The growth function Pi_H(n) counts the maximum number of distinct labelings a hypothesis class H can induce on any set of n points. Since n points have 2^n possible labelings, the growth function satisfies Pi_H(n) <= 2^n. When Pi_H(n) = 2^n, the class shatters some set of n points. The Sauer-Shelah lemma provides the critical bridge: if the VC dimension is d, then Pi_H(n) <= sum_{i=0}^{d} C(n,i), which is O(n^d) — meaning the growth function transitions from exponential to polynomial at the VC dimension. This polynomial growth is what makes uniform convergence and PAC learning possible.
The growth function and the concept of shattering provide the combinatorial foundation that connects VC dimension to generalization bounds. While VC dimension gives a single number characterizing a hypothesis class, the growth function reveals the full picture of how the class's effective complexity scales with the number of data points.
For a hypothesis class H and a set of n points, consider all the ways H can label those points. Each hypothesis h in H produces a binary labeling (a restriction of h to those n points), and different hypotheses might produce the same labeling on this particular set. The growth function Pi_H(n) is the maximum, over all possible sets of n points, of the number of distinct labelings H can produce. When Pi_H(n) = 2^n — every possible labeling is achievable — we say H shatters some set of n points. The VC dimension is the largest n for which this happens.
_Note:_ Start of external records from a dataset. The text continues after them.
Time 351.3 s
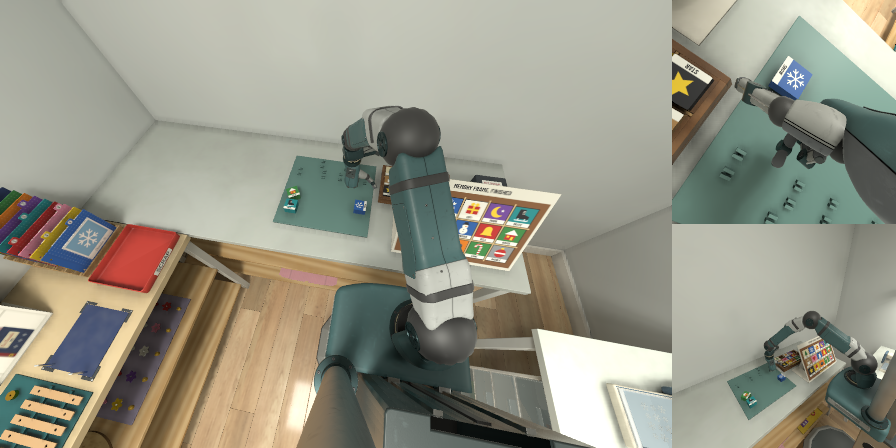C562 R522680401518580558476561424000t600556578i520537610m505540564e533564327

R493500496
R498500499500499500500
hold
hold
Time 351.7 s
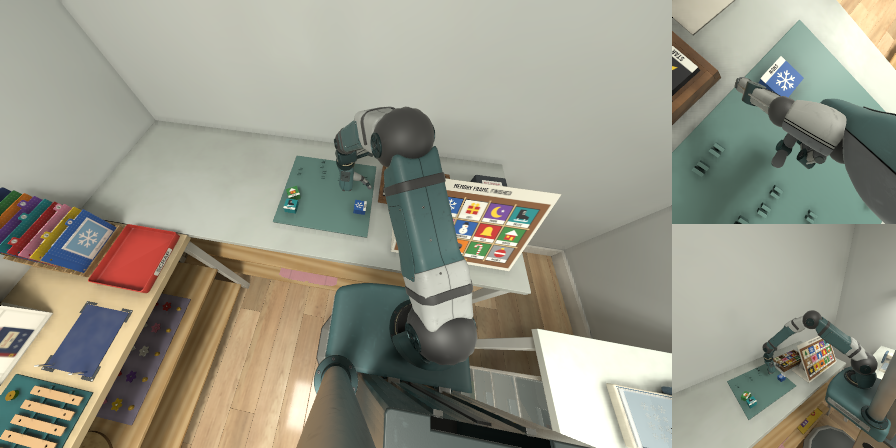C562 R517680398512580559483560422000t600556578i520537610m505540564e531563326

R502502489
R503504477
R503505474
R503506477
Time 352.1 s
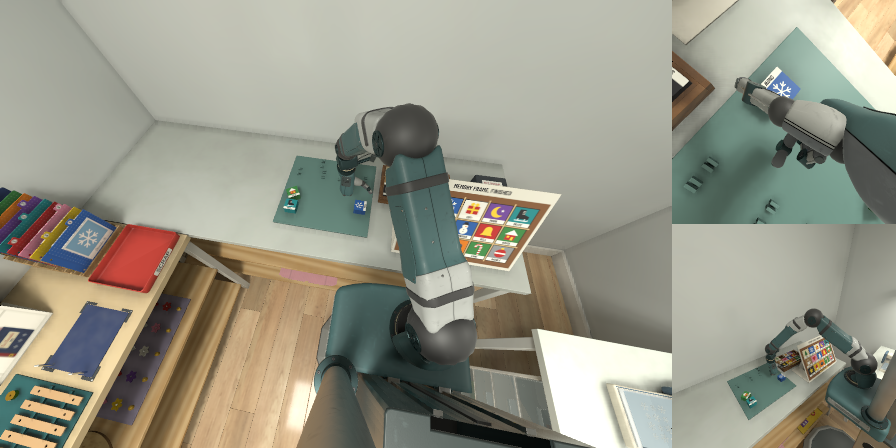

The Sauer-Shelah lemma (proved independently by Sauer, Shelah, and Vapnik-Chervonenkis) reveals a remarkable phase transition. If H fails to shatter any set of d+1 points (VC dimension is d), then the growth function cannot simply decrease gradually — it collapses from exponential to polynomial: Pi_H(n) <= sum_{i=0}^{d} C(n,i), which is at most (en/d)^d = O(n^d). There is no middle ground. Either the class shatters sets of every size (infinite VC dimension, exponential growth function) or it eventually stops shattering and the growth function becomes polynomial. This dichotomy is sometimes called the "shattering lemma" or "Vapnik-Chervonenkis lemma."
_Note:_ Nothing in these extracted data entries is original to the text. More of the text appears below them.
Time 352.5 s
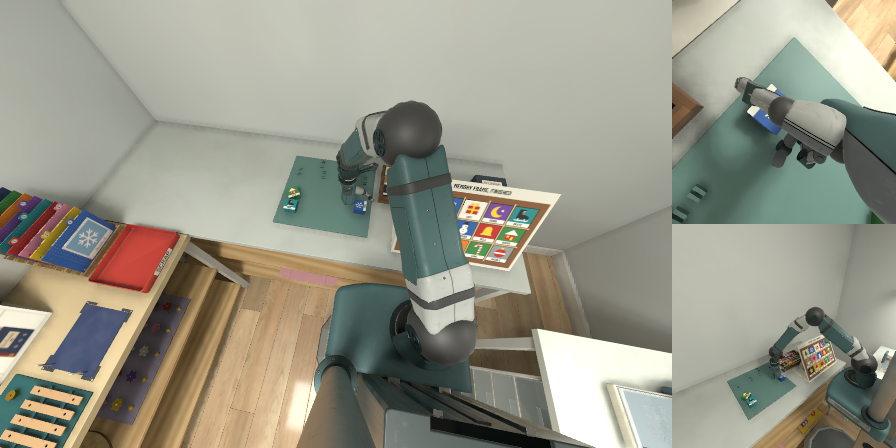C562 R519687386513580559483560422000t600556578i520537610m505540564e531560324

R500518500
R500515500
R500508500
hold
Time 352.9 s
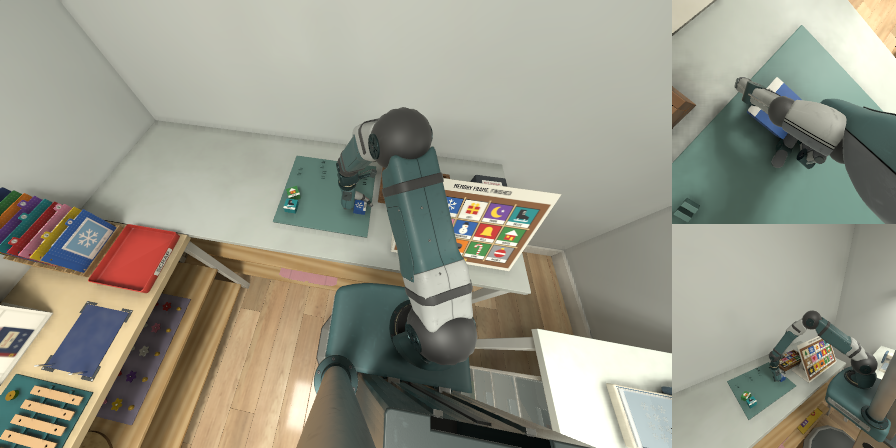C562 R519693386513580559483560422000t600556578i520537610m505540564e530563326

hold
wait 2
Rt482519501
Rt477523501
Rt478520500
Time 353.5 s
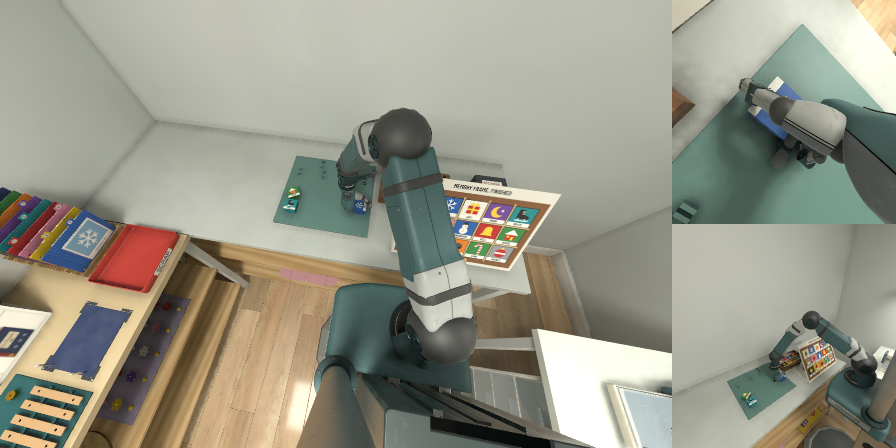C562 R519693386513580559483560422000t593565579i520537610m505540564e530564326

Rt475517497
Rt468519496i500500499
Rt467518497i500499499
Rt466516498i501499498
This polynomial bound is what makes learning theory work. The key proof technique for generalization bounds — uniform convergence — requires controlling the probability that any hypothesis in the class has a large gap between training and true error. The effective number of hypotheses to control is not the total number (which may be infinite, as with all linear classifiers) but the growth function — the number of distinct behaviors on the sample. If this number is polynomial in n, a union bound argument succeeds: each individual hypothesis is unlikely to have a large gap, and with only polynomially many to check, the probability that any one of them has a large gap remains small. If the growth function were exponential, the union bound would fail, and no finite sample could provide uniform convergence. The exponential-to-polynomial transition at the VC dimension is therefore the exact boundary of learnability.